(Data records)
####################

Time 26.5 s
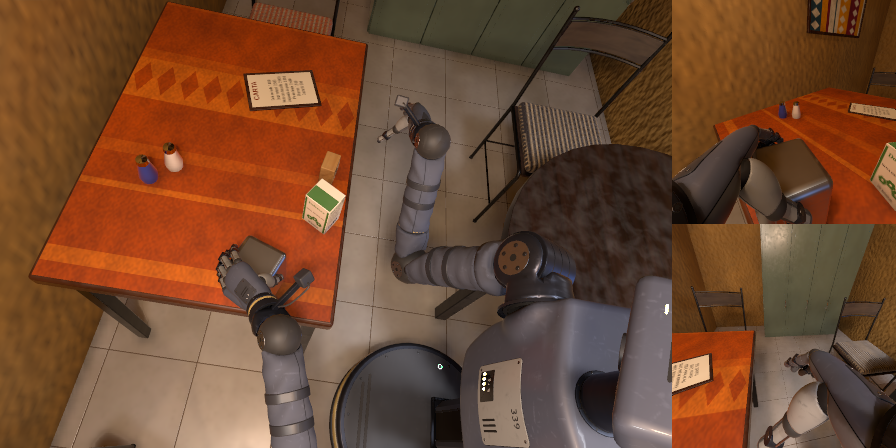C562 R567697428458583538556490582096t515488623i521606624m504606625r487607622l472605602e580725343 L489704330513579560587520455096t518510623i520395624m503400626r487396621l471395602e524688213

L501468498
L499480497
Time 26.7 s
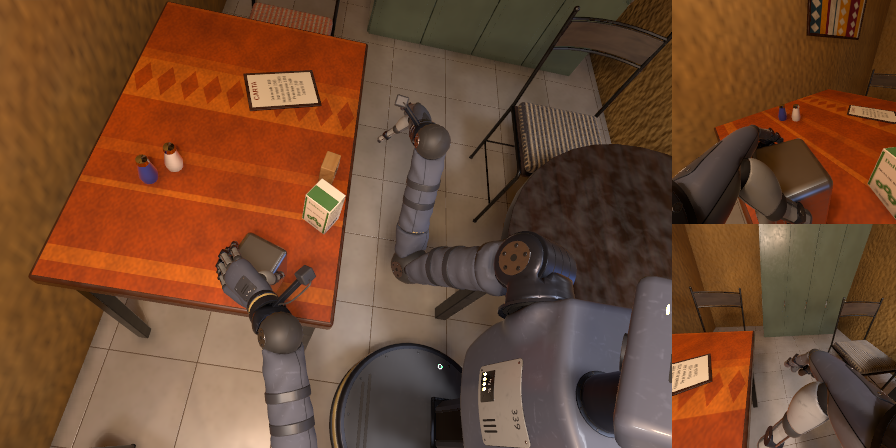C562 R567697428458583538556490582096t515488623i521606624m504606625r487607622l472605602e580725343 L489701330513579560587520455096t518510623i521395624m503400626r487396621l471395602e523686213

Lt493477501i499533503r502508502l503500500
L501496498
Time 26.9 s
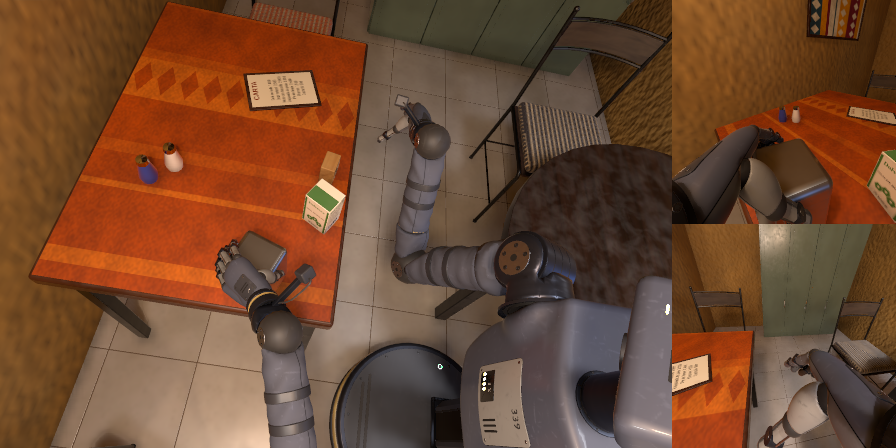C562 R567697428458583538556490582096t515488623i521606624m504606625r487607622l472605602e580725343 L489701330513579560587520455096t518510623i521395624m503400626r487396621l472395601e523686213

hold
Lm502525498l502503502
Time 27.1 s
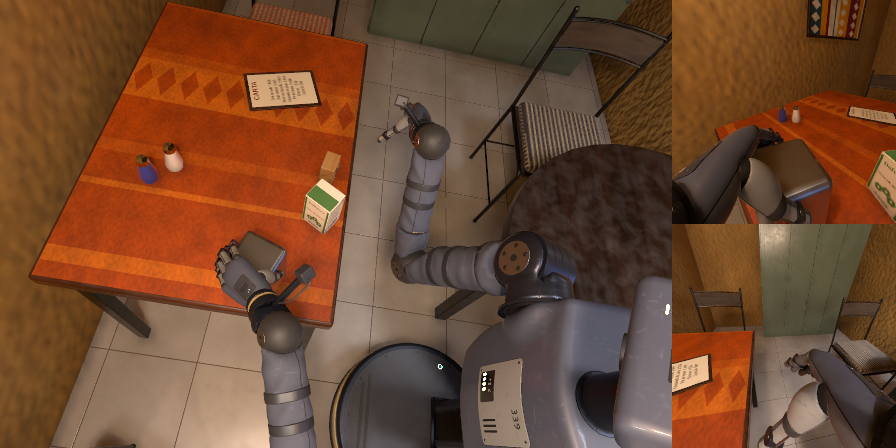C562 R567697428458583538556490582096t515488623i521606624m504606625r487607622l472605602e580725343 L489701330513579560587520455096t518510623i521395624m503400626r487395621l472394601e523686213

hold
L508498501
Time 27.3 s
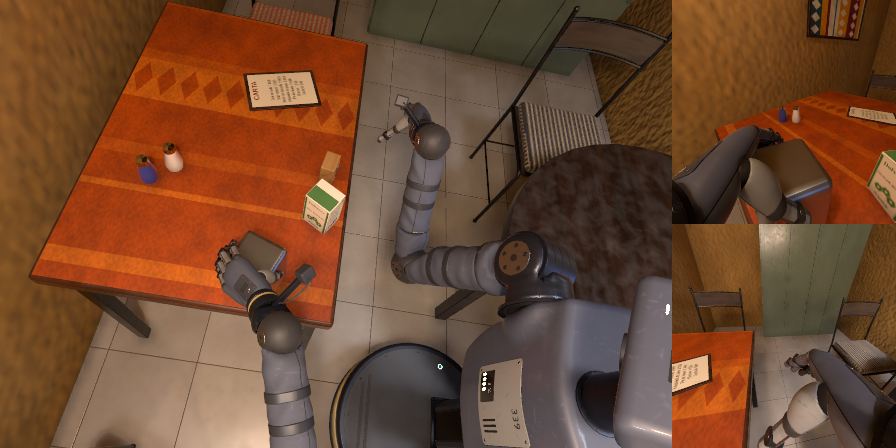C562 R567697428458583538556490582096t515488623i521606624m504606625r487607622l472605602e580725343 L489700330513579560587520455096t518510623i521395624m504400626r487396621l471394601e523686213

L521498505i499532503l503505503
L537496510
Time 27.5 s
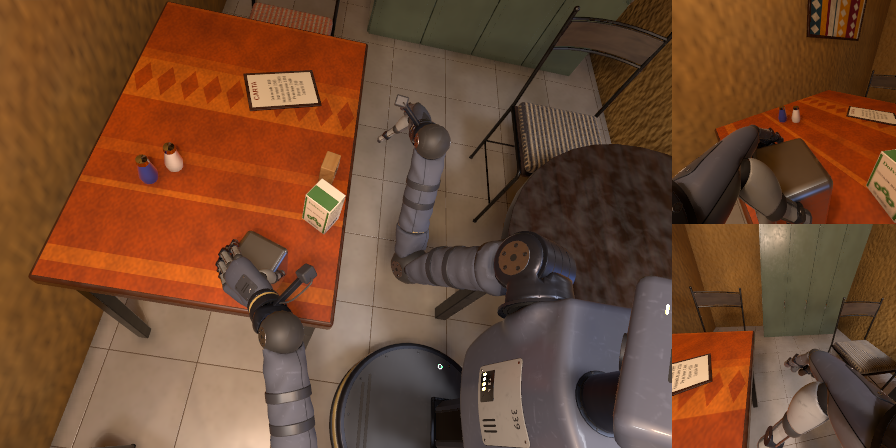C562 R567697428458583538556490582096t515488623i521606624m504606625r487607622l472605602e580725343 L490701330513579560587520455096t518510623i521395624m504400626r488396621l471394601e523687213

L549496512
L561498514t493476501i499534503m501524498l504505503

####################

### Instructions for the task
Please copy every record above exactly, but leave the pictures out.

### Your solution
Time 26.5 s
C562 R567697428458583538556490582096t515488623i521606624m504606625r487607622l472605602e580725343 L489704330513579560587520455096t518510623i520395624m503400626r487396621l471395602e524688213

L501468498
L499480497
Time 26.7 s
C562 R567697428458583538556490582096t515488623i521606624m504606625r487607622l472605602e580725343 L489701330513579560587520455096t518510623i521395624m503400626r487396621l471395602e523686213

Lt493477501i499533503r502508502l503500500
L501496498
Time 26.9 s
C562 R567697428458583538556490582096t515488623i521606624m504606625r487607622l472605602e580725343 L489701330513579560587520455096t518510623i521395624m503400626r487396621l472395601e523686213

hold
Lm502525498l502503502
Time 27.1 s
C562 R567697428458583538556490582096t515488623i521606624m504606625r487607622l472605602e580725343 L489701330513579560587520455096t518510623i521395624m503400626r487395621l472394601e523686213

hold
L508498501
Time 27.3 s
C562 R567697428458583538556490582096t515488623i521606624m504606625r487607622l472605602e580725343 L489700330513579560587520455096t518510623i521395624m504400626r487396621l471394601e523686213

L521498505i499532503l503505503
L537496510
Time 27.5 s
C562 R567697428458583538556490582096t515488623i521606624m504606625r487607622l472605602e580725343 L490701330513579560587520455096t518510623i521395624m504400626r488396621l471394601e523687213

L549496512
L561498514t493476501i499534503m501524498l504505503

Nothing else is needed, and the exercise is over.